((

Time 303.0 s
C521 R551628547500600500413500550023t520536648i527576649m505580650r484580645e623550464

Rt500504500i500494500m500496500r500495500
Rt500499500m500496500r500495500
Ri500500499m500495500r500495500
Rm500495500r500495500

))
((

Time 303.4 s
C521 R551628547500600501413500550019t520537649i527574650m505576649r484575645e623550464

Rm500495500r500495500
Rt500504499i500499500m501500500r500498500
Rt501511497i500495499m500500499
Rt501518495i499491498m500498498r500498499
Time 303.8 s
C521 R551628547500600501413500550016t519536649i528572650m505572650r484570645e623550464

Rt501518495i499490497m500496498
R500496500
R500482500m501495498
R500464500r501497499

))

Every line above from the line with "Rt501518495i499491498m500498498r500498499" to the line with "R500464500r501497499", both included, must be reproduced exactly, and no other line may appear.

Rt501518495i499491498m500498498r500498499
Time 303.8 s
C521 R551628547500600501413500550016t519536649i528572650m505572650r484570645e623550464

Rt501518495i499490497m500496498
R500496500
R500482500m501495498
R500464500r501497499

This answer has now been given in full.